Il leva les bras avec insouciance.

— Je me ris des prisons… Demain je sortirai d’Aousa, libre.

— Mes heures sont comptées, je mourrai avant que la nuit s’achève, et j’ignorerai votre départ.

Il eut un doux sourire.

— Qui sait ! le Dieu de l’Infini, qui n’a point de prêtres, et dont la nature est le temple… Ce Dieu est bon, femme, espère en lui.

Puis changeant de ton :

— Mais je dois apprendre de toi ce que j’ignore.

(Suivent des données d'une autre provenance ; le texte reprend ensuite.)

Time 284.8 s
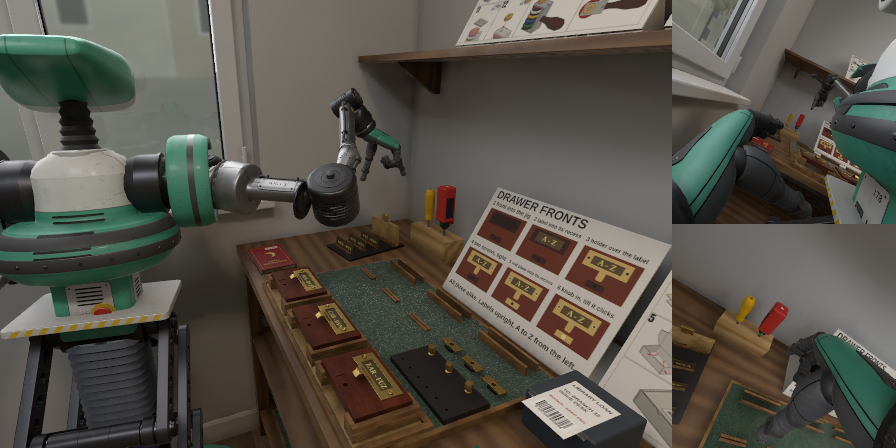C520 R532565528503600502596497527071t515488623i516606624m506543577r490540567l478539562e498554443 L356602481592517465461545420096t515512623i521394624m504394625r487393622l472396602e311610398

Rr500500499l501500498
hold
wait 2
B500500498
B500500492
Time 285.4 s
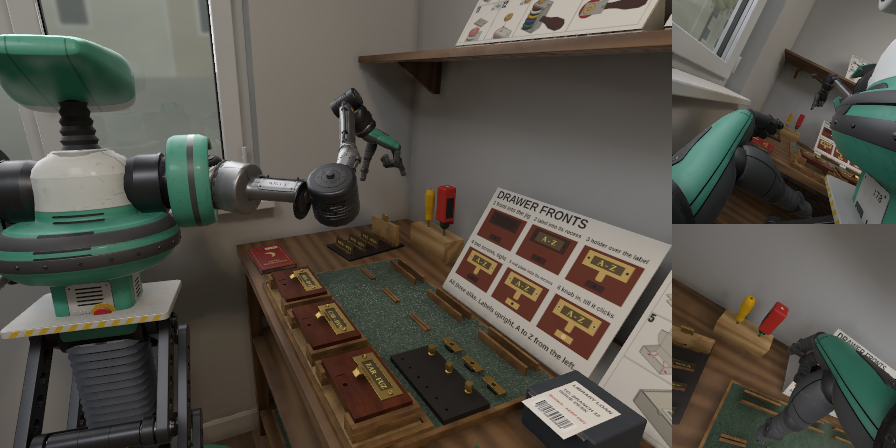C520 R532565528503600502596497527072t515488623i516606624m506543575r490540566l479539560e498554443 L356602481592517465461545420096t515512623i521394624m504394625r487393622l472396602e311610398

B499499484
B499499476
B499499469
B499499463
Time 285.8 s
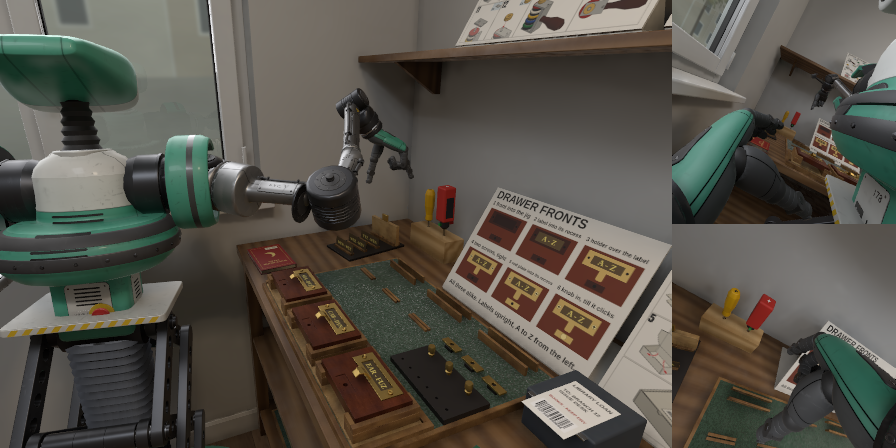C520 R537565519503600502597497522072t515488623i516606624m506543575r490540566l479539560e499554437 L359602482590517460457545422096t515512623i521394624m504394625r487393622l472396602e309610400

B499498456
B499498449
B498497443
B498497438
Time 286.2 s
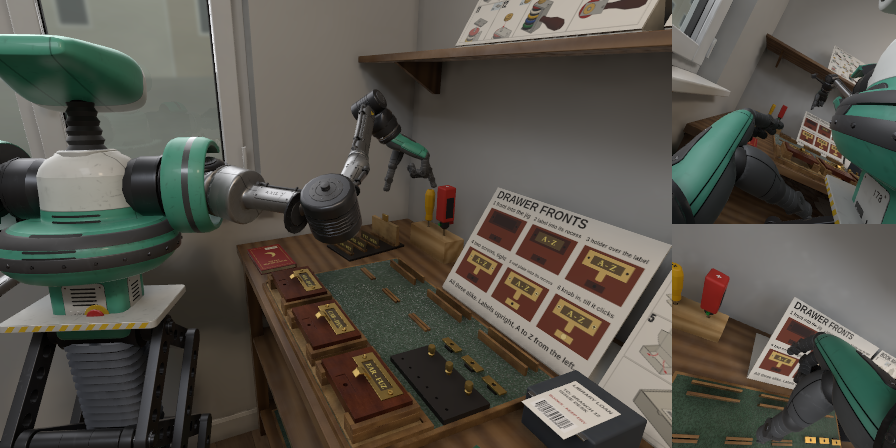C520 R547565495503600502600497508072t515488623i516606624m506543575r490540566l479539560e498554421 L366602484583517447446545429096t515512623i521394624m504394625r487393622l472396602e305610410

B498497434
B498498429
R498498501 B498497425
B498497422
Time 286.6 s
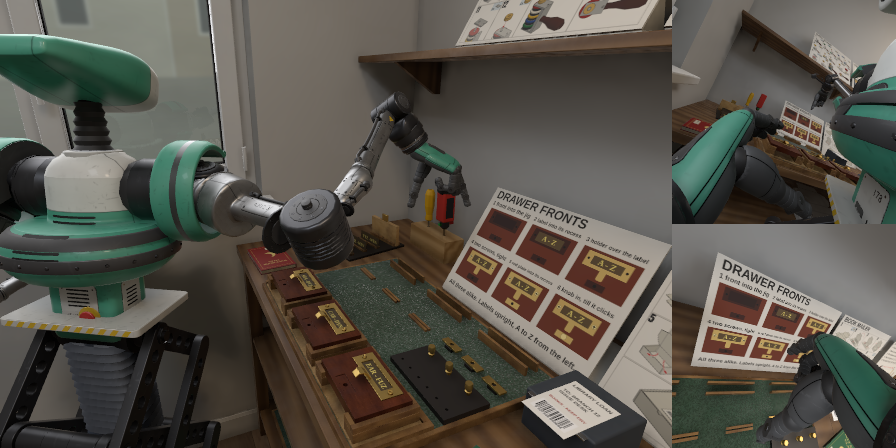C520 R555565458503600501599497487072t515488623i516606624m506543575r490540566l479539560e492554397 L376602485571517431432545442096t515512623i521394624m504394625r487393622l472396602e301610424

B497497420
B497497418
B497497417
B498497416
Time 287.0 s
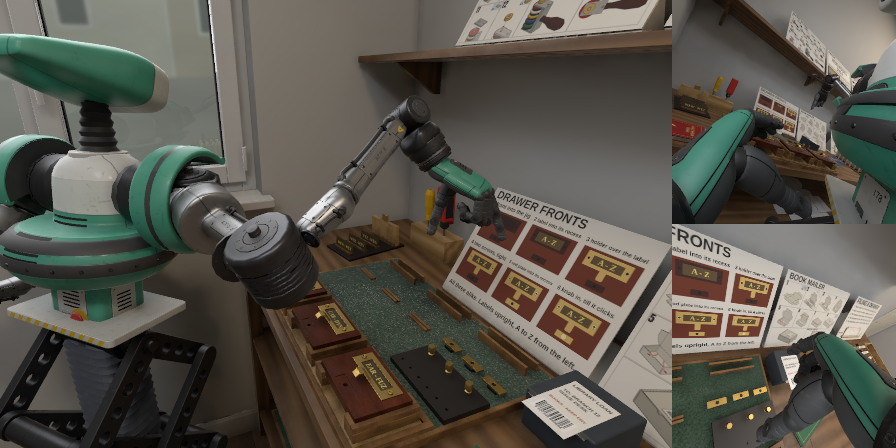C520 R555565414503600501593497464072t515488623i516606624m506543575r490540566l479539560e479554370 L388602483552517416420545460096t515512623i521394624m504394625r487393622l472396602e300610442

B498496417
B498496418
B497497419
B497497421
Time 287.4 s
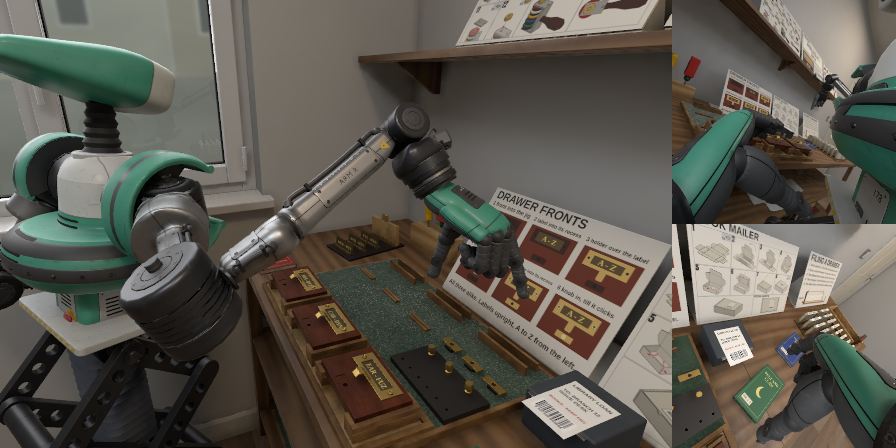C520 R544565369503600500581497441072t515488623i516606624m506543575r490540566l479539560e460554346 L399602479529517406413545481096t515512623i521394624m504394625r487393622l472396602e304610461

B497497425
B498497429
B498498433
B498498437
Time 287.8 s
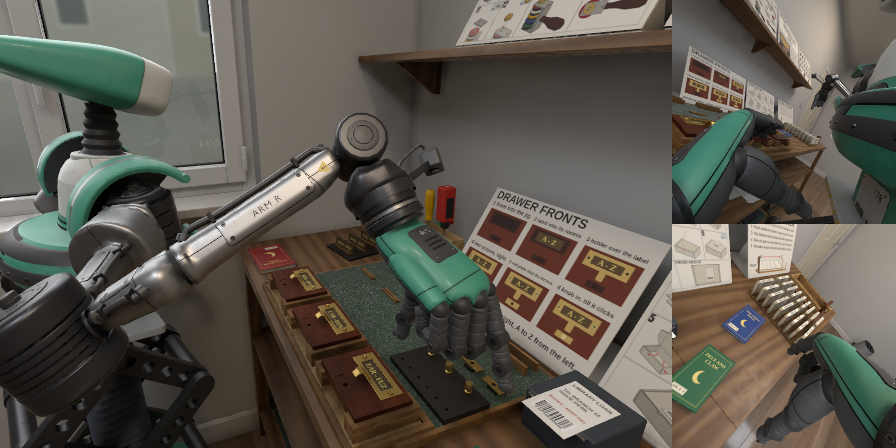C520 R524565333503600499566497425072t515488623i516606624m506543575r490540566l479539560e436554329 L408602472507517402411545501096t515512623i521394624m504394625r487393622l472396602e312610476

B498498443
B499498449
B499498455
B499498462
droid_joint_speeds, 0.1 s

Qui es-tu ? Comment as-tu connu mon père Dilevnor ? Qui sont ton époux, ton fils ? Quelle est cette fortune que mon père te destinait ?… Ton nom ?…

Elle redressa son torse courbé et avec une majesté sereine :

— Louise-Albertine Prince, née d’Armaris, seule héritière du duché et pouvant transmettre le titre à mon fils.

— Oh ! Oh ! de la noblesse française !

— Dont j’ai fait bon marché, puisque j’ai été la plus heureuse des femmes en épousant M. Prince, et que ni lui, ni personne autre que votre noble père, n’ont jamais soupçonné en moi la descendante des Armaris.

— Pourquoi ce mystère ?

— Parce qu’à cette époque déjà, j’étais morte…

— Vous dites ?…

— … Ou plus exactement, Mlle d’Armaris était morte, ne laissant sur terre qu’une enfant orpheline, répondant aux seuls prénoms de Louise-Albertine, fille adoptive d’un proscrit, fou dangereux au dire des gouvernements de tyrannie, apôtre de l’humanité, dirai-je, moi qui l’ai connu et aimé.